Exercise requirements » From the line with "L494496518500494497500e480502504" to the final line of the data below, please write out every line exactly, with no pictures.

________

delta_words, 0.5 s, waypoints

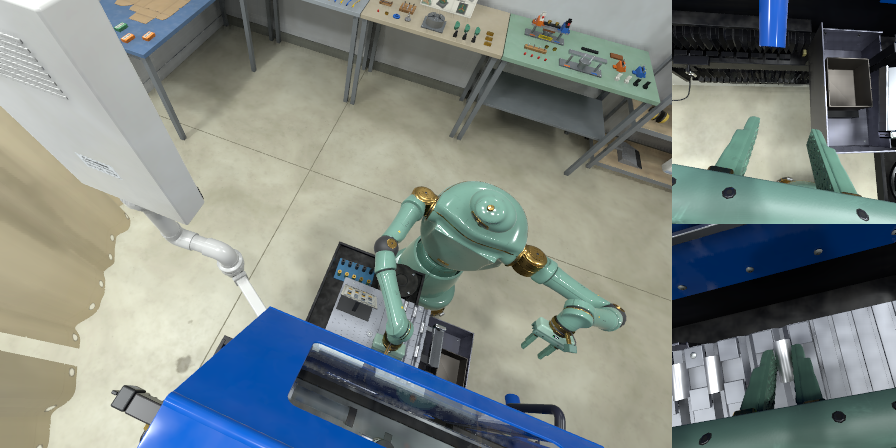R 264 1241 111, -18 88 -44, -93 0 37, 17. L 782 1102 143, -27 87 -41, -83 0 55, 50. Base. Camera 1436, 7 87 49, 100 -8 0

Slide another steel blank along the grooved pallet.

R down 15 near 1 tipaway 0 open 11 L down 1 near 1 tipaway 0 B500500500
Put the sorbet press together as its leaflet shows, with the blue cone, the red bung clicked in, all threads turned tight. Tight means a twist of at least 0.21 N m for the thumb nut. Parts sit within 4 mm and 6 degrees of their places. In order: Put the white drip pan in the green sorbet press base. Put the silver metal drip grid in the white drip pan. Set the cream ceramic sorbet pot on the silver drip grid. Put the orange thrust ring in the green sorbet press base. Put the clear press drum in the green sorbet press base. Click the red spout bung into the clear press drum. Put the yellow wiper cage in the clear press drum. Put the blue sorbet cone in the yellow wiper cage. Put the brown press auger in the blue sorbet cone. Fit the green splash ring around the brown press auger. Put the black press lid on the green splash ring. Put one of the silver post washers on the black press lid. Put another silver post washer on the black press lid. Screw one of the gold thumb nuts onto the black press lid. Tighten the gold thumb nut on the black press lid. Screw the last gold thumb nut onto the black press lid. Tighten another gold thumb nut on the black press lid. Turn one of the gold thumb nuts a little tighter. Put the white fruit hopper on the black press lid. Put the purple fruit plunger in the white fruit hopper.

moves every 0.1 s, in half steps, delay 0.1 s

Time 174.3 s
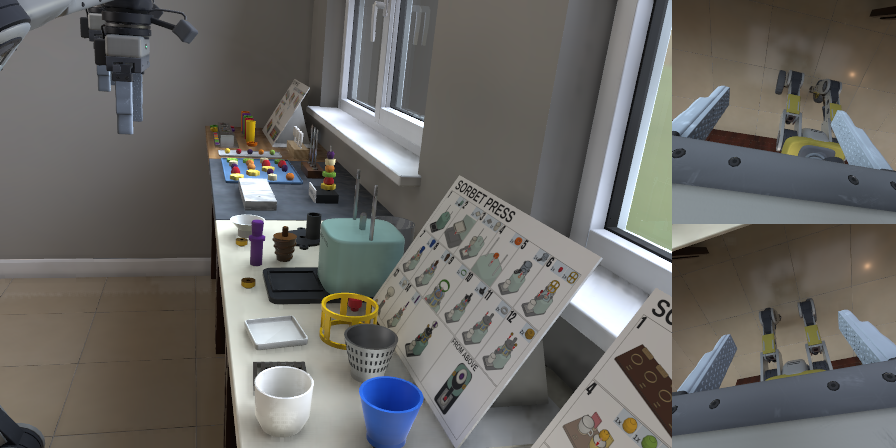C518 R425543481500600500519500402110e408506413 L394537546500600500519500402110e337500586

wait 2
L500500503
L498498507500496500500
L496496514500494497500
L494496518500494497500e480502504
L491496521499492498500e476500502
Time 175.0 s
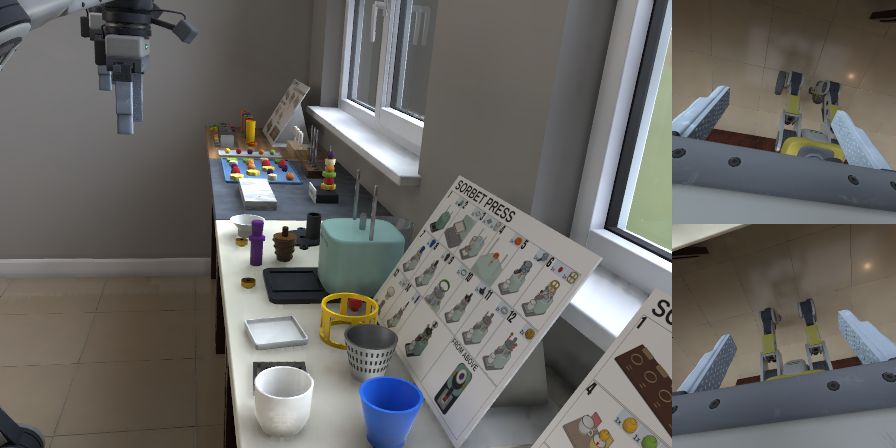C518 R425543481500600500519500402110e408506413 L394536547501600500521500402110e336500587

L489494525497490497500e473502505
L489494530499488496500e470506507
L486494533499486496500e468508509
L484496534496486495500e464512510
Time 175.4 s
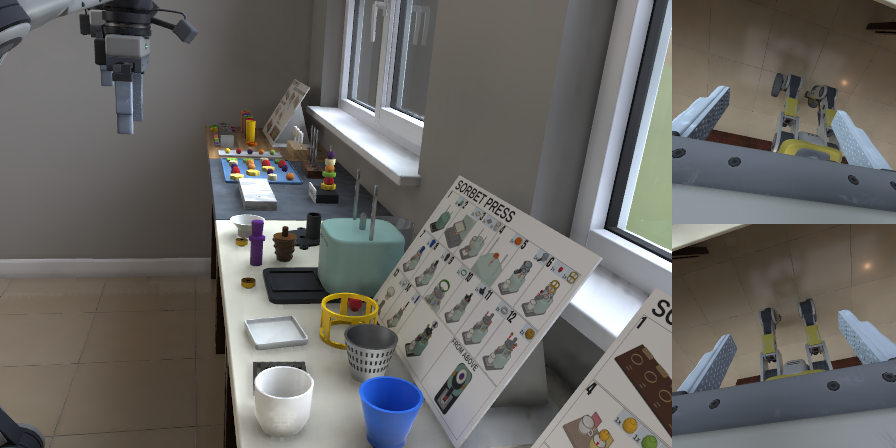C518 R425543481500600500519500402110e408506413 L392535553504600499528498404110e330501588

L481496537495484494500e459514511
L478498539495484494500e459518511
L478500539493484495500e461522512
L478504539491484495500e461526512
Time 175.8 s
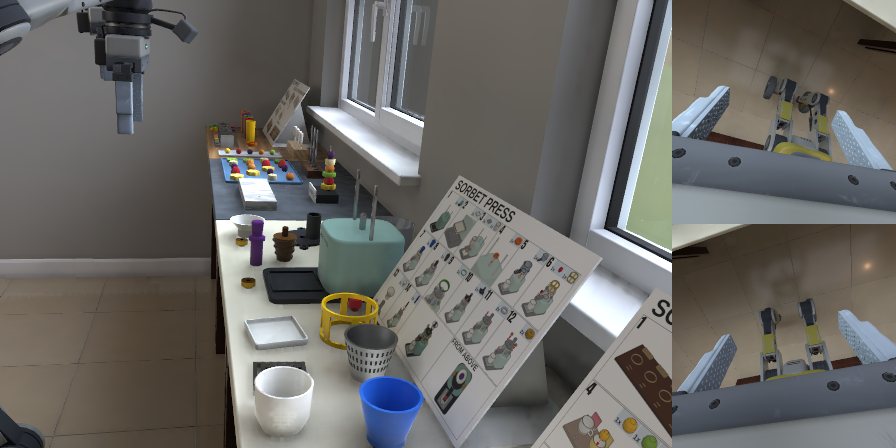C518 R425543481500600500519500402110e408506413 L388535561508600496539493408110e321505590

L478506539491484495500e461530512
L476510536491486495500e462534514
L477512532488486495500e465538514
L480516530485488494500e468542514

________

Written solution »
L494496518500494497500e480502504
L491496521499492498500e476500502
Time 175.0 s
C518 R425543481500600500519500402110e408506413 L394536547501600500521500402110e336500587

L489494525497490497500e473502505
L489494530499488496500e470506507
L486494533499486496500e468508509
L484496534496486495500e464512510
Time 175.4 s
C518 R425543481500600500519500402110e408506413 L392535553504600499528498404110e330501588

L481496537495484494500e459514511
L478498539495484494500e459518511
L478500539493484495500e461522512
L478504539491484495500e461526512
Time 175.8 s
C518 R425543481500600500519500402110e408506413 L388535561508600496539493408110e321505590

L478506539491484495500e461530512
L476510536491486495500e462534514
L477512532488486495500e465538514
L480516530485488494500e468542514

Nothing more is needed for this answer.